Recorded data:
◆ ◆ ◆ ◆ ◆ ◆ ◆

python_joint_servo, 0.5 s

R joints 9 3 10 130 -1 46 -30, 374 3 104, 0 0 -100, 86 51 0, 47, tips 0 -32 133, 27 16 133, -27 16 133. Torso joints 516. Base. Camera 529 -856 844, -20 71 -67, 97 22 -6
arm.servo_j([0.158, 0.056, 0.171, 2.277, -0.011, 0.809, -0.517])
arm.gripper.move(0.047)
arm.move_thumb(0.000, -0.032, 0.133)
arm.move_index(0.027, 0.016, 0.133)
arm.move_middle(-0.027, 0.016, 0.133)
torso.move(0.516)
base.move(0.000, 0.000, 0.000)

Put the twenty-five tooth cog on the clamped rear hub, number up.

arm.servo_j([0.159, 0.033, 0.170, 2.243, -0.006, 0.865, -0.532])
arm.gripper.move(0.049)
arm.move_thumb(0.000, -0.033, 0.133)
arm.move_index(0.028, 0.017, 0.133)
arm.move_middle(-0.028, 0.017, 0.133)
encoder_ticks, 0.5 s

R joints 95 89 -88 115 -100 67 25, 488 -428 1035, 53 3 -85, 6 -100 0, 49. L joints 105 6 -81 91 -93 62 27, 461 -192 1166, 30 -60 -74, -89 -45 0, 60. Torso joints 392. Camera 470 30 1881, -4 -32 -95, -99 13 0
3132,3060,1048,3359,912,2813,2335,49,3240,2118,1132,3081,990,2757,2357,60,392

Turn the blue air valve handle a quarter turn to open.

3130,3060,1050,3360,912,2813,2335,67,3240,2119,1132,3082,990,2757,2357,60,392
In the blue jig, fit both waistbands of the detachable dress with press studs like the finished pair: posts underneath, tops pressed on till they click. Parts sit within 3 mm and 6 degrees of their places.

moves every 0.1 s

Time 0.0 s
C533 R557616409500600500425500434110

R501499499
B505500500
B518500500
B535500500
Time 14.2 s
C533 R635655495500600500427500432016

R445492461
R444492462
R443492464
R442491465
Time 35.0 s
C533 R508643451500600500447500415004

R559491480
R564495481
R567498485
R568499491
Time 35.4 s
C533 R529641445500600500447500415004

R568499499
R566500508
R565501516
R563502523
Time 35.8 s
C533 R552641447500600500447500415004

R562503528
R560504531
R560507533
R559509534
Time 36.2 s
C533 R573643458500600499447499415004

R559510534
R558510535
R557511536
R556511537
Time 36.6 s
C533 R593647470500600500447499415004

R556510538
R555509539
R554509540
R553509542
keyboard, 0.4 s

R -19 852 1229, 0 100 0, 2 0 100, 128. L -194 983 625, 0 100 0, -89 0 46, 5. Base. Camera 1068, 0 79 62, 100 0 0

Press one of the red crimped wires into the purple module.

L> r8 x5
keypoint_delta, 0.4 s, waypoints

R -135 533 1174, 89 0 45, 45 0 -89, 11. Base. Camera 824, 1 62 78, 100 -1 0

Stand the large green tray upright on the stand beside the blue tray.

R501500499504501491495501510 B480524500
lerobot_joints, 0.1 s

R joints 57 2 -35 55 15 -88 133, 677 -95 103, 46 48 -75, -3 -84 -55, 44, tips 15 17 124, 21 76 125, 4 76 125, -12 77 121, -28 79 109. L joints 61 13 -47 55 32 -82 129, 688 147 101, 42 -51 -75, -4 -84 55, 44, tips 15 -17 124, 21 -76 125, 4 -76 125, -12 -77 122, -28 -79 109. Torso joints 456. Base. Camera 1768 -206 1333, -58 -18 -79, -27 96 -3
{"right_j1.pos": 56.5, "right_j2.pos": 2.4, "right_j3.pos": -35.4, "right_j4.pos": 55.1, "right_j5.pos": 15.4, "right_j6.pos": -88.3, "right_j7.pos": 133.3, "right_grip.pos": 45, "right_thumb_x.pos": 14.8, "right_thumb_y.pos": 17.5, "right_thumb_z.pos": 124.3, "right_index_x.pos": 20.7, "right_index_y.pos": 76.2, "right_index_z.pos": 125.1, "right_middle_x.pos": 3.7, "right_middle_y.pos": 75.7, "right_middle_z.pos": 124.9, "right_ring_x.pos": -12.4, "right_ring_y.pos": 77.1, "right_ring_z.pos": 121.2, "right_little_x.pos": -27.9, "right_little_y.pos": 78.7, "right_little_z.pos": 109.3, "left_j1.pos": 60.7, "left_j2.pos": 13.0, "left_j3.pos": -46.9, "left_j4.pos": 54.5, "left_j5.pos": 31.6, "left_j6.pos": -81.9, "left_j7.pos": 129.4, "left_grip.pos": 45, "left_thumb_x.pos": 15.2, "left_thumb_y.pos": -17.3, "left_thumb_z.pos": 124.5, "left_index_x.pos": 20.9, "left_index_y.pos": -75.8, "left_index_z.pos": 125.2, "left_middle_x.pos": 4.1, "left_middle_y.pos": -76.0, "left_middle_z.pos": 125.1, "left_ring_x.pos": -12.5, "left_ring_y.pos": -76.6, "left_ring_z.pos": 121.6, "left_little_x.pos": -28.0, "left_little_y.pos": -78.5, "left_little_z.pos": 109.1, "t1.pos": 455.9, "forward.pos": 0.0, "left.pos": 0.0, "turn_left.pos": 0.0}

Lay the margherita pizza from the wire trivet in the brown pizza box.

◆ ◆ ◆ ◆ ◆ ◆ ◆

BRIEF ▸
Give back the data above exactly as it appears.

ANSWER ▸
python_joint_servo, 0.5 s

R joints 9 3 10 130 -1 46 -30, 374 3 104, 0 0 -100, 86 51 0, 47, tips 0 -32 133, 27 16 133, -27 16 133. Torso joints 516. Base. Camera 529 -856 844, -20 71 -67, 97 22 -6
arm.servo_j([0.158, 0.056, 0.171, 2.277, -0.011, 0.809, -0.517])
arm.gripper.move(0.047)
arm.move_thumb(0.000, -0.032, 0.133)
arm.move_index(0.027, 0.016, 0.133)
arm.move_middle(-0.027, 0.016, 0.133)
torso.move(0.516)
base.move(0.000, 0.000, 0.000)

Put the twenty-five tooth cog on the clamped rear hub, number up.

arm.servo_j([0.159, 0.033, 0.170, 2.243, -0.006, 0.865, -0.532])
arm.gripper.move(0.049)
arm.move_thumb(0.000, -0.033, 0.133)
arm.move_index(0.028, 0.017, 0.133)
arm.move_middle(-0.028, 0.017, 0.133)
encoder_ticks, 0.5 s

R joints 95 89 -88 115 -100 67 25, 488 -428 1035, 53 3 -85, 6 -100 0, 49. L joints 105 6 -81 91 -93 62 27, 461 -192 1166, 30 -60 -74, -89 -45 0, 60. Torso joints 392. Camera 470 30 1881, -4 -32 -95, -99 13 0
3132,3060,1048,3359,912,2813,2335,49,3240,2118,1132,3081,990,2757,2357,60,392

Turn the blue air valve handle a quarter turn to open.

3130,3060,1050,3360,912,2813,2335,67,3240,2119,1132,3082,990,2757,2357,60,392
In the blue jig, fit both waistbands of the detachable dress with press studs like the finished pair: posts underneath, tops pressed on till they click. Parts sit within 3 mm and 6 degrees of their places.

moves every 0.1 s

Time 0.0 s
C533 R557616409500600500425500434110

R501499499
B505500500
B518500500
B535500500
Time 14.2 s
C533 R635655495500600500427500432016

R445492461
R444492462
R443492464
R442491465
Time 35.0 s
C533 R508643451500600500447500415004

R559491480
R564495481
R567498485
R568499491
Time 35.4 s
C533 R529641445500600500447500415004

R568499499
R566500508
R565501516
R563502523
Time 35.8 s
C533 R552641447500600500447500415004

R562503528
R560504531
R560507533
R559509534
Time 36.2 s
C533 R573643458500600499447499415004

R559510534
R558510535
R557511536
R556511537
Time 36.6 s
C533 R593647470500600500447499415004

R556510538
R555509539
R554509540
R553509542
keyboard, 0.4 s

R -19 852 1229, 0 100 0, 2 0 100, 128. L -194 983 625, 0 100 0, -89 0 46, 5. Base. Camera 1068, 0 79 62, 100 0 0

Press one of the red crimped wires into the purple module.

L> r8 x5
keypoint_delta, 0.4 s, waypoints

R -135 533 1174, 89 0 45, 45 0 -89, 11. Base. Camera 824, 1 62 78, 100 -1 0

Stand the large green tray upright on the stand beside the blue tray.

R501500499504501491495501510 B480524500
lerobot_joints, 0.1 s

R joints 57 2 -35 55 15 -88 133, 677 -95 103, 46 48 -75, -3 -84 -55, 44, tips 15 17 124, 21 76 125, 4 76 125, -12 77 121, -28 79 109. L joints 61 13 -47 55 32 -82 129, 688 147 101, 42 -51 -75, -4 -84 55, 44, tips 15 -17 124, 21 -76 125, 4 -76 125, -12 -77 122, -28 -79 109. Torso joints 456. Base. Camera 1768 -206 1333, -58 -18 -79, -27 96 -3
{"right_j1.pos": 56.5, "right_j2.pos": 2.4, "right_j3.pos": -35.4, "right_j4.pos": 55.1, "right_j5.pos": 15.4, "right_j6.pos": -88.3, "right_j7.pos": 133.3, "right_grip.pos": 45, "right_thumb_x.pos": 14.8, "right_thumb_y.pos": 17.5, "right_thumb_z.pos": 124.3, "right_index_x.pos": 20.7, "right_index_y.pos": 76.2, "right_index_z.pos": 125.1, "right_middle_x.pos": 3.7, "right_middle_y.pos": 75.7, "right_middle_z.pos": 124.9, "right_ring_x.pos": -12.4, "right_ring_y.pos": 77.1, "right_ring_z.pos": 121.2, "right_little_x.pos": -27.9, "right_little_y.pos": 78.7, "right_little_z.pos": 109.3, "left_j1.pos": 60.7, "left_j2.pos": 13.0, "left_j3.pos": -46.9, "left_j4.pos": 54.5, "left_j5.pos": 31.6, "left_j6.pos": -81.9, "left_j7.pos": 129.4, "left_grip.pos": 45, "left_thumb_x.pos": 15.2, "left_thumb_y.pos": -17.3, "left_thumb_z.pos": 124.5, "left_index_x.pos": 20.9, "left_index_y.pos": -75.8, "left_index_z.pos": 125.2, "left_middle_x.pos": 4.1, "left_middle_y.pos": -76.0, "left_middle_z.pos": 125.1, "left_ring_x.pos": -12.5, "left_ring_y.pos": -76.6, "left_ring_z.pos": 121.6, "left_little_x.pos": -28.0, "left_little_y.pos": -78.5, "left_little_z.pos": 109.1, "t1.pos": 455.9, "forward.pos": 0.0, "left.pos": 0.0, "turn_left.pos": 0.0}

Lay the margherita pizza from the wire trivet in the brown pizza box.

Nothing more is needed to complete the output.